Assessment and Evaluation

High-Stakes Testing

While many states had standardized testing programs prior to 2000, the number of state-wide tests has grown enormously since then because the No Child Left Behind Act (NCLB) required that all states test students in reading and mathematics annually in grades third through eighth and at least once in high school by 2005–06. Twenty-three states expanded their testing programs during 2005–06 and additional tests are being added as testing in science is required by 2007–08. Students with disabilities and English language learners must be included in the testing and provided a variety of accommodations so the majority of staff in school districts are involved in testing in some way (Olson, 2005). In this section, we focus on these tests and their implications for teachers and students.

Standards-Based Assessment

Academic content standards

NCLB mandates that states must develop academic content standards that specify what students are expected to know or be able to do at each grade level. These content standards used to be called goals and objectives and it is not clear why the labels have changed (Popham, 2004). Content standards are not easy to develop—if they are too broad and not related to grade level, teachers cannot hope to prepare students to meet the standards.

An example, a broad standard in reading is:

  • “Students should be able to construct meaning through experiences with literature, cultural events and philosophical discussion” (no grade level indicated). (American Federation of Teachers, 2006, p. 6).

Standards that are too narrow can result in a restricted curriculum. An example of a narrow standard might be:

  • Students can define, compare and contrast, and provide a variety of examples of synonyms and antonyms.

A stronger standard is:

  • “Students should apply knowledge of word origins, derivations, synonyms, antonyms, and idioms to determine the meaning of words” (grade 4) (American Federation of Teachers, 2006, p. 6).

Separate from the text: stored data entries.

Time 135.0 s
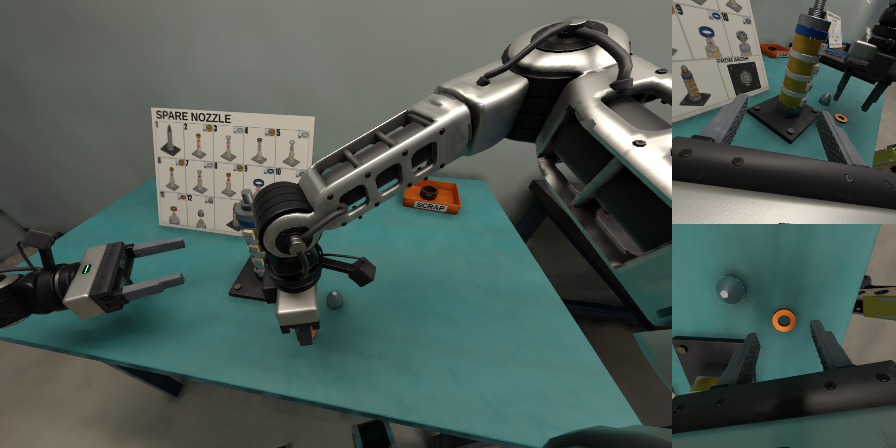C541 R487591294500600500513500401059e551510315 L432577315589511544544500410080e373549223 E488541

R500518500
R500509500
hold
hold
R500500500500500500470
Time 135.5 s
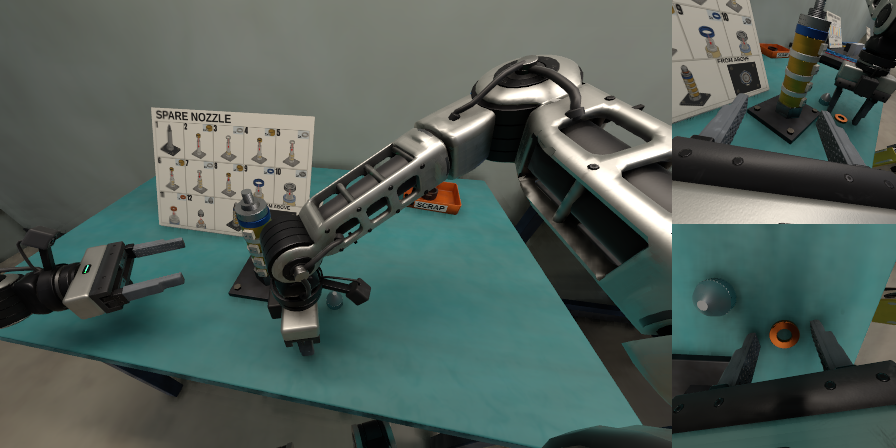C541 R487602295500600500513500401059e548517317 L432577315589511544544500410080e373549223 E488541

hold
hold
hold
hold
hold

The American Federation of Teachers conducted a study in 2005-6 and reported that some of the standards in reading, math, and science were weak in 32 states. States set the strongest standards in science followed by mathematics. Standards in reading were particularly problematic and with one-fifth of all reading standards redundant across the grade levels, i.e. word-by-word repetition across grade levels at least 50 percent of the time (American Federation of Teachers, 2006).

Even if the standards are strong, there are often so many of them that it is hard for teachers to address them all in a school year. Content standards are developed by curriculum specialists who believe in the importance of their subject area so they tend to develop large numbers of standards for each subject area and grade level. At first glance, it may appear that there are only several broad standards, but under each standard, there are subcategories called goals, benchmarks, indicators or objectives (Popham, 2004). For example, Idaho’s first-grade mathematics standard, judged to be of high quality (AFT 2000) contains five broad standards, including 10 goals and a total of 29 objectives (Idaho Department of Education, 2005-6).

Alignment of standards, testing and classroom curriculum

The state tests must be aligned with strong content standards in order to provide useful feedback about student learning. If there is a mismatch between the academic content standards and the content that is assessed then the test results cannot provide information about students’ proficiency on the academic standards. A mismatch not only frustrates the students taking the test, teachers, and administrators it undermines the concept of accountability and the “theory of action” that underlies the NCLB. Unfortunately, the 2006 Federation of Teachers study indicated that in only 11 states were all the tests aligned with state standards (American Federation of Teachers, 2006).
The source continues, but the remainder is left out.